The reason for using WP_Posts in the first place was to be able to use WordPress's WP_Query function, so I imagine I'd have to write some new functions to replace it.

Given this will take a bit of time, this is not a top priority for me, and instead I'll plan to wait until I have a bit of extra time to dedicate to this

JasonHoffmann commented 5 years ago

@jackjamieson2 hey there. Been trying this out the last few days (and been liking it a lot, by the way), and this was one of the things I've noticed as well. Since this isn't a super high priority for you, I might be able to take this one, and least get a branch going that gets some of that initial work setup. Let me know if that's something you want some help with and we can talk DB table structure.

dshanske commented 5 years ago

@JasonHoffmann and @jackjamieson2 I think we need to discuss what should be in the database structure by default. As changing it later is hard.

jackjamieson2 commented 5 years ago

@JasonHoffmann, Thanks for offering to help out with this. I agree with @dshanske that we should talk through the db structure carefully so we can minimize the need to make changes in the future.
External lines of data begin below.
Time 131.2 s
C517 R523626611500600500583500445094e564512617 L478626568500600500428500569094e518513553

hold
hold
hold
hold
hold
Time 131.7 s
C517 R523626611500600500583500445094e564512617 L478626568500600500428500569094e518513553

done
Current structure for feed items

Feed items are stored as posts with a post type of yarns_microsub_post. These are hidden from the dashboard and rest of the site

These posts have custom taxonomy to store: • Channel (yarns_microsub_post_channel): A string representing the channel into which the post was saved • Type (yarns_microsub_post_type): A string representing post type (article, note, reply, photo, checkin, etc.)
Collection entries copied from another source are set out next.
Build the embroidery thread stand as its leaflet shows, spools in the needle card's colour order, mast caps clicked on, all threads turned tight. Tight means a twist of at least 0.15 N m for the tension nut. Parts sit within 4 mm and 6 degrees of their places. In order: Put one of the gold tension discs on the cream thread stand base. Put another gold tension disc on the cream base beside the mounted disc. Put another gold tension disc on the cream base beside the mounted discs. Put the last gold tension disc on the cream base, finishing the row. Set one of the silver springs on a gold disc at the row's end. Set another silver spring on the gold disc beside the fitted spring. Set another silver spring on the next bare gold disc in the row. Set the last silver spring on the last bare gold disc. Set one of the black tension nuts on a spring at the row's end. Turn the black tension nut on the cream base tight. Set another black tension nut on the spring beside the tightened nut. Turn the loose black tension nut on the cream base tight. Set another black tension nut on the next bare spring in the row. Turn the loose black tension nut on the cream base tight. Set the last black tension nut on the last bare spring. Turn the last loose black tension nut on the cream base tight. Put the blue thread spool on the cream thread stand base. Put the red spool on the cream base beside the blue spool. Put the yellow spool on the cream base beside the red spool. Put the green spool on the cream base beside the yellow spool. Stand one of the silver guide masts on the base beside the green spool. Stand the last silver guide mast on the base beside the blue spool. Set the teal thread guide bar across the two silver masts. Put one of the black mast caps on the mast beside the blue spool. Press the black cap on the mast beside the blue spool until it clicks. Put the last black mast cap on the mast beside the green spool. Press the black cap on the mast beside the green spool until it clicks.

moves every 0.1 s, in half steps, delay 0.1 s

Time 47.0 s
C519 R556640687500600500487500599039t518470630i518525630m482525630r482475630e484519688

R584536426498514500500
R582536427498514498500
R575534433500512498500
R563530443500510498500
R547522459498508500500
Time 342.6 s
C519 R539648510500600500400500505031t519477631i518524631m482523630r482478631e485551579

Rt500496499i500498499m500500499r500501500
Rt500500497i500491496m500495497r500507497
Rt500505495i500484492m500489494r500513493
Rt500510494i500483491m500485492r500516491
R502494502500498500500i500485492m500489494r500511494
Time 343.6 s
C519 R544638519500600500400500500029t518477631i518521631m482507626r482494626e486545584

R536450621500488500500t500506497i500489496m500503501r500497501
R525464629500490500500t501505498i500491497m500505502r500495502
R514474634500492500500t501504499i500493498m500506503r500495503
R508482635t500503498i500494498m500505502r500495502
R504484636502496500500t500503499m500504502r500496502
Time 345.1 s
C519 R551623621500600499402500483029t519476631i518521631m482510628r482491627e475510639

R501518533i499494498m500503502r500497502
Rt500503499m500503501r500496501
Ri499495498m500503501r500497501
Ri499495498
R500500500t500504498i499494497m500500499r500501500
I also registered post statuses to track the read/unread status of each feed item, yarns_unread and yarns_read

And I rely on the following properties stock to wordpress posts: • Date published • Date updated (I don't really do anything with this yet, but I'd like to preserve it to have the option to sort by date updated) • Post ID - a unique identifier for each post • Post Title: This is stored as {channel UID}|{permalink for the post} -- The rationale for this choice was that it provides a simple way to check if a feed item already exists, i.e. if a given channel already contains a feed pointing to that permalink. This should be reconsidered and a custom database can do a better job The content of each post is saved as json in the meta field, yarns_microsub_json

^^ That's all described in class-yarns-microsub-posts.php

Future structure ideas:

ID: A unique identifier for each post. Probably just use an integer, though I wonder if a hashed string could be a better choice

Date Published - We should be able to sort by this column

Date updated - Is this necessary? Should we be able to sort by this column? If not, it can probably be dropped

Permalink: The URL of the feed item

Channel: An array of strings, each representing a channel to which this item was added

Type: A string representing the post type. We must be able to filter by post type when returning timelines.

Unread: A boolean representing if the post is read or unread.

JSON: A JSON representation of the post content to be returned when serving timelines.

My rationale for having a single field with the JSON for each item is that it allows flexibility to add additional properties in the future without having to update the database structure.
The rationale for also having dedicated columns for some properties is that it should be simpler and faster to sort/filter by these properties.
There is a clear downside, which is that duplication will increase the database size.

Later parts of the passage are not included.